Most previous studies on neuroprogressive effects on cognition or function have used a simple classification, comparing patients with their first episode to those with multiple episodes [e.g. Reference Tanrıkulu, İnanlı, Arslan, Çalışkan, Çiçek and Eren43Reference Huang, Chen, Hsu, Tsai and Bai47]. However, even if the measure of the number of previous manic episodes is convincing due to its simplicity, intuition, and clinical relevance, this classification reflects only part of the proposed staging models [Reference Magalhães, Dodd, Nierenberg and Berk15, Reference Tremain, Fletcher and Murray48, Reference Tremain, Fletcher, Scott, McEnery, Berk and Murray49] and does not capture crucial aspects of disease progression. It fails to consider the variability in the degree of remission between episodes – ranging from clearly separated episodes to persistent forms – as well as differences in inter-episode functioning [Reference Kapczinski, Dias, Kauer-Sant’Anna, Frey, Grassi-Oliveira and Colom4].
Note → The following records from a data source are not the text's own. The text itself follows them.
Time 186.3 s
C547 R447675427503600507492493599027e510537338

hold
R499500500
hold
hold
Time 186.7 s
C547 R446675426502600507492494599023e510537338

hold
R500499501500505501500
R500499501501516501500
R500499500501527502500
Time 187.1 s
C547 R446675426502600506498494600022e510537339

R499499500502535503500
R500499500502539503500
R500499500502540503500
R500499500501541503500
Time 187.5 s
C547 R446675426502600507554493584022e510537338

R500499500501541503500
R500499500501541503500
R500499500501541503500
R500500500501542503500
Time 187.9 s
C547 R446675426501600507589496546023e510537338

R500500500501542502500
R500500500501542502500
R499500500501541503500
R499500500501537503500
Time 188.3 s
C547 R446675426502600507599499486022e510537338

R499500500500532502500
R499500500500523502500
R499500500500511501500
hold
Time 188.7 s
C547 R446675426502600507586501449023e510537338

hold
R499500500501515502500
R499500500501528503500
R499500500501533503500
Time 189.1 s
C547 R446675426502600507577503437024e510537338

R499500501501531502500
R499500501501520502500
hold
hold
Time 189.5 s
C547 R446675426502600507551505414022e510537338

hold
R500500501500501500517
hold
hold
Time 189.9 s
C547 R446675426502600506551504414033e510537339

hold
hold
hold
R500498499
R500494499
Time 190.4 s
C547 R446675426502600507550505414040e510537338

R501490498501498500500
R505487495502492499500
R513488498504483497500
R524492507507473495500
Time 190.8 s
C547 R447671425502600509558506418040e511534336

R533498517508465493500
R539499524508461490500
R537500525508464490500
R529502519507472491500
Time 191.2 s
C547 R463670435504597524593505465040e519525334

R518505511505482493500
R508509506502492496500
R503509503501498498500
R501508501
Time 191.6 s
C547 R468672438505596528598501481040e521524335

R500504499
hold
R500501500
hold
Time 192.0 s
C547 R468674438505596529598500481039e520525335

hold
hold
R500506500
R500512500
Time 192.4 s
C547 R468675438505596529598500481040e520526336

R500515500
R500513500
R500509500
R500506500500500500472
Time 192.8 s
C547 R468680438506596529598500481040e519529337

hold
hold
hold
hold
To address these gaps, our study uses different criteria to approximate disease progression based on the staging models postulated by Berk et al. [Reference Berk, Conus, Lucas, Hallam, Malhi and Dodd3] and Kapczinski et al. [Reference Kapczinski, Dias, Kauer-Sant’Anna, Frey, Grassi-Oliveira and Colom4]. Given the challenges of operationalizing and validating detailed staging models, we adopted the International Society for Bipolar Disorders’ (ISBD) recommendation [Reference Kapczinski, Magalhães, Balanzá-Martinez, Dias, Frangou and Gama50] to broadly categorize BD into earlier and later stages. This simplified approach follows the call for caution in the application of complex but still incomplete models [Reference Malhi, Bell, Morris and Hamilton51] and allows the exploratory investigation of WM microstructural changes associated with disease progression. As in previous studies, our first approach was to compare patients after their first manic episode with those who had already experienced multiple manic episodes in their lives. Second, the quality of remission was used, which in the staging models is assumed to decrease as BD progresses [Reference Alda and Kapczinski16, Reference Bauer, Andreassen, Geddes, Vedel Kessing, Lewitzka and Schulze52]. Finally, impairment of the patient’s interepisodic psychosocial functioning was used as an indicator of disease progression, including only euthymic patients. Testing the hypothesis of neuroprogression, we expected patients at later stages of the disease to show WM microstructural alterations that differ from patients at earlier stages. Specifically, we expected BD patients with multiple manic episodes to show lower WM microstructural integrity compared to BD patients who experienced only their first manic episode. Additionally, we hypothesized that BD patients not achieving complete remission between episodes show lower WM microstructural integrity compared to BD patients achieving full remission. Furthermore, greater functional impairment in euthymic patients was expected to relate negatively to WM integrity.

Methods

Participants

One hundred fifty-three BD patients (n = 79 female, Mage = 41.0 years, SDage = 12.0 years) and 153 HCs (n = 78 female, Mage = 41.2 years, SDage = 13.2 years) matched by age, sex, and site were drawn from the baseline assessment of the Marburg-Münster Affective Disorders Cohort Study (MACS) [Reference Kircher, Wöhr, Nenadic, Schwarting, Schratt and Alferink53] (Table 1). Participants aged 18–65 were recruited in Münster and Marburg through local psychiatric hospitals and newspaper advertisements. The study was approved by the ethics committees of University of Marburg (AZ: 07/14) and Münster (2014-422-b-S), in accordance with the Declaration of Helsinki. All participants gave written informed consent and received financial compensation. Exclusion criteria included usual magnetic resonance imaging (MRI) contraindications, head trauma, and past and current neurological, cardiovascular, or other serious illnesses, and current substance dependence. HC had no lifetime mental disorder and no current intake of psychotropic medication. Diagnoses or lack thereof were assessed using the Structured Clinical Interview for DSM-IV-TR for Axis I disorder (SCID-I) [Reference Wittchen, Wunderlich, Gruschwitz and Zaudig54], conducted by trained personnel.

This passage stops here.